Anvisa aprova novo tratamento para câncer de pulmão

A Anvisa (Agência Nacional de Vigilância Sanitária) aprovou nesta segunda-feira (4) uma nova terapia para câncer de pulmão chamada tarlatamabe, da farmacêutica Amgen. Segundo especialistas, a taxa de resposta do medicamento pode ser até três vezes maior do que a dos tratamentos disponíveis atualmente.

A tarlatamabe é indicado para pacientes que têm câncer de pulmão de pequenas células e que já tentaram outras linhas de tratamento, mas pararam de responder aos medicamentos.

Segundo Gilberto Castro, oncologista do Centro de Oncologia do Hospital Sírio-Libanês e chefe da área de oncologia torácica no Icesp (Instituto do Câncer do Estado de São Paulo), o câncer de pequenas células é o tipo mais agressivo no pulmão, embora não seja o mais comum. "É um tumor muito agressivo, e quando é diagnosticado, o paciente já apresenta alguma metástase", diz.

O médico explica que, devido à metástase, a primeira linha de tratamento costuma ser a quimioterapia, seguida pela imunoterapia. "O problema é que, depois de cerca de nove ou dez meses, o tumor volta a progredir, e ele para de responder à medicação."

Os tratamentos usados hoje nesse estágio da doença, segundo o oncologista, têm uma baixa eficiência, com 10% de taxa de resposta, no máximo. A proposta da nova droga é ser aplicada nessa fase do tratamento.

A tarlatamabe é uma molécula que liga as células do sistema imunológico às células cancerosas. Assim, as células imunes conseguem produzir substâncias que causam buracos na superfície da célula do tumor e levam à morte dessa célula.

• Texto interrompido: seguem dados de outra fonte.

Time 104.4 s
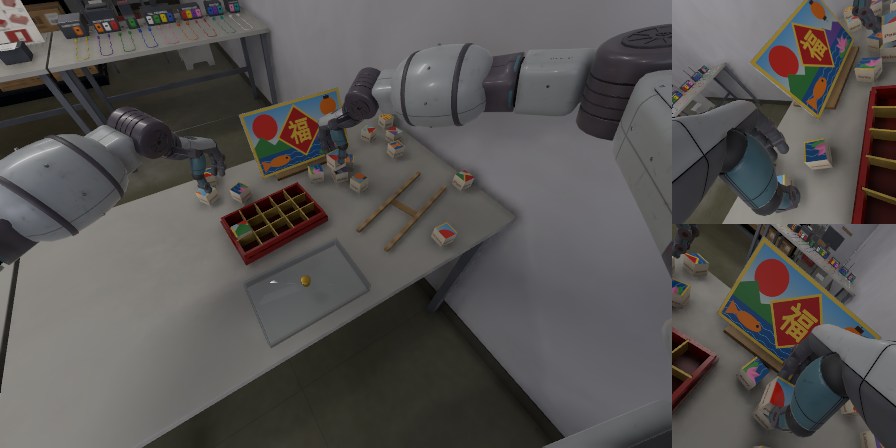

Nos ensaios clínicos, o efeito colateral mais comum do tratamento foi a síndrome de liberação de citocinas, uma condição que ocorre quando o sistema imunológico do corpo responde de forma agressiva a infecção ou medicamentos imunoterápicos.

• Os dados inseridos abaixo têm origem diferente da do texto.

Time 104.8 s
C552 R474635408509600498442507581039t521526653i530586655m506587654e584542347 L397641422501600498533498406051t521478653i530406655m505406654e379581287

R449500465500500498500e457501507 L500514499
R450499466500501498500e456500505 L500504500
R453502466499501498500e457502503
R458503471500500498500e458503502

No entanto, a taxa de resposta objetiva do medicamento é de 40%. "Esses pacientes finalmente tiveram uma esperança real de poder viver mais", ressalta Gilberto.

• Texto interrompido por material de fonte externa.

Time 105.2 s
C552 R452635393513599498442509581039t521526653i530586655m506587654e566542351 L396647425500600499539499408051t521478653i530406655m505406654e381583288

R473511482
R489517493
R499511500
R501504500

Nos EUA, o medicamento teve a aprovação da FDA (agência americana que regulamenta drogas e alimentos) em maio deste ano. O preço para o medicamento no país pode chegar a US$ 31.500 (cerca de R$ 161 mil) para o primeiro ciclo e US$ 30 mil (ou R$ 153 mil) para infusões adicionais. Para um ano de tratamento, o preço chegaria a US$ 781.500 (aproximadamente R$ 4 milhões).

Segundo a Amgen Brasil, após a aprovação da Anvisa, o medicamento ainda precisará ter o preço estipulado pela CMED (Câmara de Regulação do Mercado de Medicamentos) antes de ser disponibilizado para a população.

A maioria dos brasileiros com câncer de pulmão começa o tratamento já no estágio mais avançado da doença, segundo o levantamento "Câncer de Pulmão no Brasil: por dentro dos números", divulgado pela Fundação do Câncer em maio deste ano. A pesquisa revela que 63,1% dos homens e 63,9% das mulheres com o diagnóstico são atendidos já no estágio IV.

Alfredo Scaff, epidemiologista e consultor médico da Fundação do Câncer, diz que o diagnóstico precoce dessa neoplasia é um desafio para todos os sistemas de saúde do país, inclusive os da área privada, como os de planos de saúde.

Isso porque, além dos sintomas mais brandos no começo da doença, a sintomática inicial, como dores no peito, tosse e expectoração com sangue, são comuns a outras doenças, como tuberculose.

No Brasil, a incidência e a mortalidade associadas à neoplasia pulmonar ainda são consideradas altas. A estimativa do Inca (Instituto Nacional de Câncer) é de que, apenas em 2024, surjam mais de 32 mil casos novos de câncer de pulmão no país, sendo 18 mil entre homens e 14 mil entre mulheres. Em 2022, 29 mil mortes foram provocadas pela doença.